The need to improve upon current treatment options is clear, and the identification of biomarkers of response, particularly in a human biomarker of rapid antidepressant effect paradigm (Zarate et al., 2013), will facilitate this goal. Functional brain imaging has been used successfully to discriminate between treatment responders and nonresponders (Korb et al., 2009; Salvadore et al., 2010; Furey et al., 2013) and to begin to characterize pretreatment, brain-based differences among patients that reflect the potential to respond to specific treatments. These findings indicate that biological variables underlie the clinical variability associated with treatment response, supporting the concept that a more personalized approach to treatment has the potential to be successful. Our findings further demonstrate that brain function per se is not sufficient to predict treatment response, but rather task- and/or stimulus-specific neural activity in key brain regions is necessary to successfully predict treatment outcome.
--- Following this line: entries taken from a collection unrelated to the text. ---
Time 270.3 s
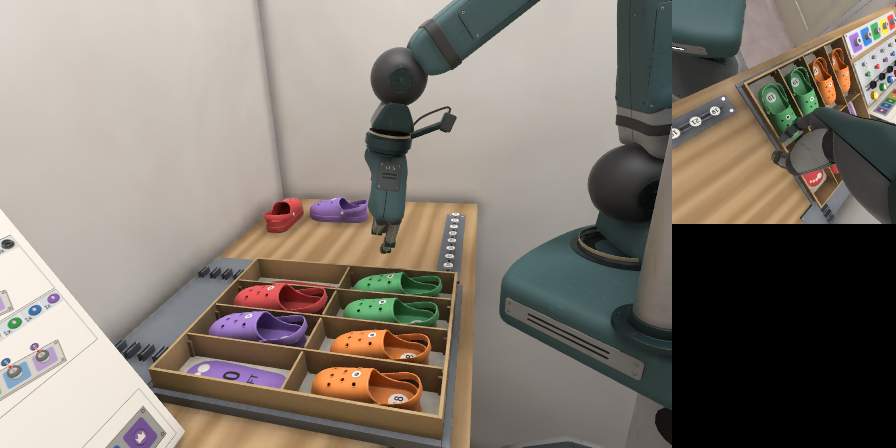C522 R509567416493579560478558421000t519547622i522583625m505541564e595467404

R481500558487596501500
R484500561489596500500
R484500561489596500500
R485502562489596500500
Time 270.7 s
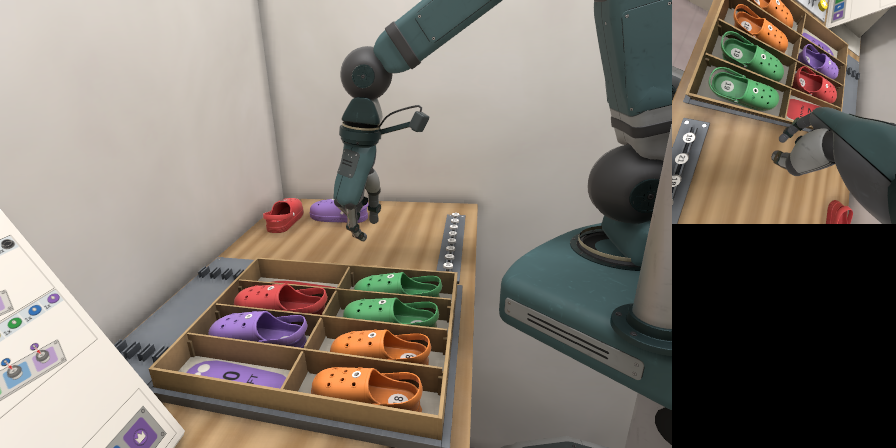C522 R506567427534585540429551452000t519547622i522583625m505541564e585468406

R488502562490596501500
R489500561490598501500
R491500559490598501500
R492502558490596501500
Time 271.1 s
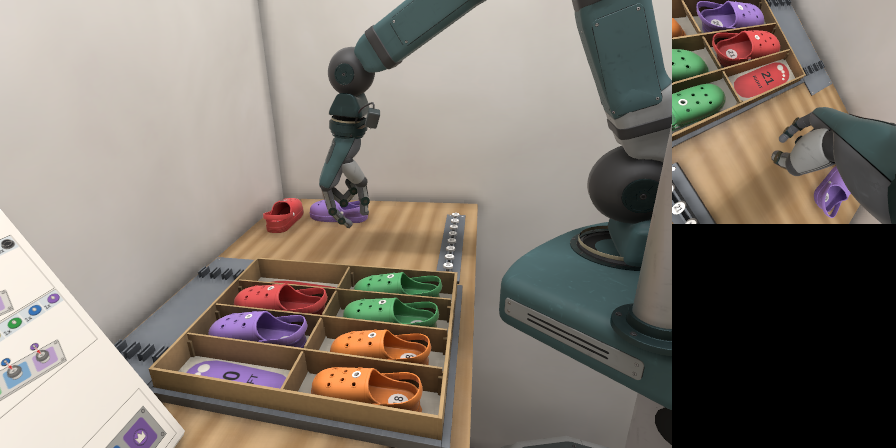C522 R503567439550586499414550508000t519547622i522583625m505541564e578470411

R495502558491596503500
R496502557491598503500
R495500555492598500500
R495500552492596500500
The findings reported here show that baseline, pretreatment neural activity and the rapid manipulation of this activity predict clinical response to scopolamine, indicating that baseline brain function inherently reflects the potential to respond to treatment. While others have observed correlations between response to various antidepressants and neural activity in both visual cortex and sgACC, those effects were observed 2 weeks into treatment, and thus the predictive nature was unrelated to baseline function. Importantly, our findings replicate earlier results indicating that differential neural response to emotional stimuli in visual cortex might provide a useful biomarker for identifying a subgroup of patients who will respond favorably to scopolamine. While these findings may not offer immediate utility to clinicians, they do indicate that biologically based measures can inform us about the potential for patients to respond to treatment and further may guide the development of novel antidepressants.

Interest Statement

The NIMH has filed a use-patent for the use of scopolamine in the treatment of depression, and Drs. Furey and Drevets are identified as co-inventors on this pending patent application in the US and an existing patent in Europe. Dr. Zarate is listed as a co-inventor on a patent application for the use of ketamine and its metabolites in major depression. Dr. Zarate has assigned his rights in the patent to the US government but will share a percentage of any royalties that may be received by the government. Dr. Drevets has consulted for Johnson & Johnson Pharmaceuticals, Inc. and RBM/Myriad, Inc. and currently is an employee of Johnson & Johnson, Inc. All other authors report no biomedical financial interests or potential conflicts of interest.